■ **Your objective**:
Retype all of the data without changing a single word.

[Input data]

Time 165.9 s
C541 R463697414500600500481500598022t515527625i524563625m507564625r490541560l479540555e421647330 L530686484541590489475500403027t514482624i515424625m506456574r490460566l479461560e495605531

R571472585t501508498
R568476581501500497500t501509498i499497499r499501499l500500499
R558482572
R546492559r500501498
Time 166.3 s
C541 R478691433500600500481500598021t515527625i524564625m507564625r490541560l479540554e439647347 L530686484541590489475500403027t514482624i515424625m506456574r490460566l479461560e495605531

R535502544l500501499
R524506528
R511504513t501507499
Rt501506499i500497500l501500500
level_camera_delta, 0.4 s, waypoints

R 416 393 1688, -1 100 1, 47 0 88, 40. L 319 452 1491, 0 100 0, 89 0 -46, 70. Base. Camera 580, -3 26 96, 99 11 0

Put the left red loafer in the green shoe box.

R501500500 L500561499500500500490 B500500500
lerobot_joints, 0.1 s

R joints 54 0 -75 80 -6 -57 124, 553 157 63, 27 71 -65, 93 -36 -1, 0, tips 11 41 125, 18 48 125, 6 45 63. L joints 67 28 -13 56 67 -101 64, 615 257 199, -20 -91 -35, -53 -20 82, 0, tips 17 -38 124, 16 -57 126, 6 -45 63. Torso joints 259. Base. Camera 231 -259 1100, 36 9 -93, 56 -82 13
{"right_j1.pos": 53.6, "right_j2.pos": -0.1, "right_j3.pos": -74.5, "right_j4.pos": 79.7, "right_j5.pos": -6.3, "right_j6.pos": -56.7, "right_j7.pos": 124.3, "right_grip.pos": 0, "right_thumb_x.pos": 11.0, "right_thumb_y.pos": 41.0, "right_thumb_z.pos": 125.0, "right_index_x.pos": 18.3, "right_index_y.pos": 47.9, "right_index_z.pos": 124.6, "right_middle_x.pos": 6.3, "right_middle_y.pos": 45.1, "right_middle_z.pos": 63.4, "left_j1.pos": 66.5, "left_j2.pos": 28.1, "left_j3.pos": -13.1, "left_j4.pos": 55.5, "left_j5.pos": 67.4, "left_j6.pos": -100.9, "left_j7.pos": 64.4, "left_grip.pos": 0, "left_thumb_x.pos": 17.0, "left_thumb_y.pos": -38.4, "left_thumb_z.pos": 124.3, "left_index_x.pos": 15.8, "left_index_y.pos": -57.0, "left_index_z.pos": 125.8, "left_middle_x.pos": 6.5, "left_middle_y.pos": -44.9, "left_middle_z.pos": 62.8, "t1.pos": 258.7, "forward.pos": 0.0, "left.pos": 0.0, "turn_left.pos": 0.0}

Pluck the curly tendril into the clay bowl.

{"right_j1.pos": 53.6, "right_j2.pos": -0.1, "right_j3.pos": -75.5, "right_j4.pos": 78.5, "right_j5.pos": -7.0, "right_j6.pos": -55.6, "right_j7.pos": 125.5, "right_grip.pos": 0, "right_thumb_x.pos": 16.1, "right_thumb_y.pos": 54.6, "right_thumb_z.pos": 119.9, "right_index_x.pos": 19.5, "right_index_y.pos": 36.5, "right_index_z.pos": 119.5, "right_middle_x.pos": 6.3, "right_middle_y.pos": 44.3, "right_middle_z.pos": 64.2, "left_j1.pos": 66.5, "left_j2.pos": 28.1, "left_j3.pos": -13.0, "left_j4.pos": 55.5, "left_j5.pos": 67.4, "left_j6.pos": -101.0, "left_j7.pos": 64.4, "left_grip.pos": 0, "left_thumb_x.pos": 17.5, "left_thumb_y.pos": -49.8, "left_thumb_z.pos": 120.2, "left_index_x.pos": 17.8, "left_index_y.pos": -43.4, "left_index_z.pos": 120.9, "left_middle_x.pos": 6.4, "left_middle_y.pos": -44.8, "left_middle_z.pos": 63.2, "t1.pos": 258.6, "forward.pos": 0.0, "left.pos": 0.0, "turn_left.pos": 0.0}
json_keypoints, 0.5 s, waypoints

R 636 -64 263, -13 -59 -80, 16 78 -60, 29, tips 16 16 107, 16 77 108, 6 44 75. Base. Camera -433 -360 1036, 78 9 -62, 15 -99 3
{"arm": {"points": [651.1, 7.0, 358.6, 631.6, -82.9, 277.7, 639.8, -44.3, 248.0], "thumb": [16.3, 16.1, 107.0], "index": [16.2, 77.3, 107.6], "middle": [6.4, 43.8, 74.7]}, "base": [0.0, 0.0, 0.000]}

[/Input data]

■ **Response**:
Time 165.9 s
C541 R463697414500600500481500598022t515527625i524563625m507564625r490541560l479540555e421647330 L530686484541590489475500403027t514482624i515424625m506456574r490460566l479461560e495605531

R571472585t501508498
R568476581501500497500t501509498i499497499r499501499l500500499
R558482572
R546492559r500501498
Time 166.3 s
C541 R478691433500600500481500598021t515527625i524564625m507564625r490541560l479540554e439647347 L530686484541590489475500403027t514482624i515424625m506456574r490460566l479461560e495605531

R535502544l500501499
R524506528
R511504513t501507499
Rt501506499i500497500l501500500
level_camera_delta, 0.4 s, waypoints

R 416 393 1688, -1 100 1, 47 0 88, 40. L 319 452 1491, 0 100 0, 89 0 -46, 70. Base. Camera 580, -3 26 96, 99 11 0

Put the left red loafer in the green shoe box.

R501500500 L500561499500500500490 B500500500
lerobot_joints, 0.1 s

R joints 54 0 -75 80 -6 -57 124, 553 157 63, 27 71 -65, 93 -36 -1, 0, tips 11 41 125, 18 48 125, 6 45 63. L joints 67 28 -13 56 67 -101 64, 615 257 199, -20 -91 -35, -53 -20 82, 0, tips 17 -38 124, 16 -57 126, 6 -45 63. Torso joints 259. Base. Camera 231 -259 1100, 36 9 -93, 56 -82 13
{"right_j1.pos": 53.6, "right_j2.pos": -0.1, "right_j3.pos": -74.5, "right_j4.pos": 79.7, "right_j5.pos": -6.3, "right_j6.pos": -56.7, "right_j7.pos": 124.3, "right_grip.pos": 0, "right_thumb_x.pos": 11.0, "right_thumb_y.pos": 41.0, "right_thumb_z.pos": 125.0, "right_index_x.pos": 18.3, "right_index_y.pos": 47.9, "right_index_z.pos": 124.6, "right_middle_x.pos": 6.3, "right_middle_y.pos": 45.1, "right_middle_z.pos": 63.4, "left_j1.pos": 66.5, "left_j2.pos": 28.1, "left_j3.pos": -13.1, "left_j4.pos": 55.5, "left_j5.pos": 67.4, "left_j6.pos": -100.9, "left_j7.pos": 64.4, "left_grip.pos": 0, "left_thumb_x.pos": 17.0, "left_thumb_y.pos": -38.4, "left_thumb_z.pos": 124.3, "left_index_x.pos": 15.8, "left_index_y.pos": -57.0, "left_index_z.pos": 125.8, "left_middle_x.pos": 6.5, "left_middle_y.pos": -44.9, "left_middle_z.pos": 62.8, "t1.pos": 258.7, "forward.pos": 0.0, "left.pos": 0.0, "turn_left.pos": 0.0}

Pluck the curly tendril into the clay bowl.

{"right_j1.pos": 53.6, "right_j2.pos": -0.1, "right_j3.pos": -75.5, "right_j4.pos": 78.5, "right_j5.pos": -7.0, "right_j6.pos": -55.6, "right_j7.pos": 125.5, "right_grip.pos": 0, "right_thumb_x.pos": 16.1, "right_thumb_y.pos": 54.6, "right_thumb_z.pos": 119.9, "right_index_x.pos": 19.5, "right_index_y.pos": 36.5, "right_index_z.pos": 119.5, "right_middle_x.pos": 6.3, "right_middle_y.pos": 44.3, "right_middle_z.pos": 64.2, "left_j1.pos": 66.5, "left_j2.pos": 28.1, "left_j3.pos": -13.0, "left_j4.pos": 55.5, "left_j5.pos": 67.4, "left_j6.pos": -101.0, "left_j7.pos": 64.4, "left_grip.pos": 0, "left_thumb_x.pos": 17.5, "left_thumb_y.pos": -49.8, "left_thumb_z.pos": 120.2, "left_index_x.pos": 17.8, "left_index_y.pos": -43.4, "left_index_z.pos": 120.9, "left_middle_x.pos": 6.4, "left_middle_y.pos": -44.8, "left_middle_z.pos": 63.2, "t1.pos": 258.6, "forward.pos": 0.0, "left.pos": 0.0, "turn_left.pos": 0.0}
json_keypoints, 0.5 s, waypoints

R 636 -64 263, -13 -59 -80, 16 78 -60, 29, tips 16 16 107, 16 77 108, 6 44 75. Base. Camera -433 -360 1036, 78 9 -62, 15 -99 3
{"arm": {"points": [651.1, 7.0, 358.6, 631.6, -82.9, 277.7, 639.8, -44.3, 248.0], "thumb": [16.3, 16.1, 107.0], "index": [16.2, 77.3, 107.6], "middle": [6.4, 43.8, 74.7]}, "base": [0.0, 0.0, 0.000]}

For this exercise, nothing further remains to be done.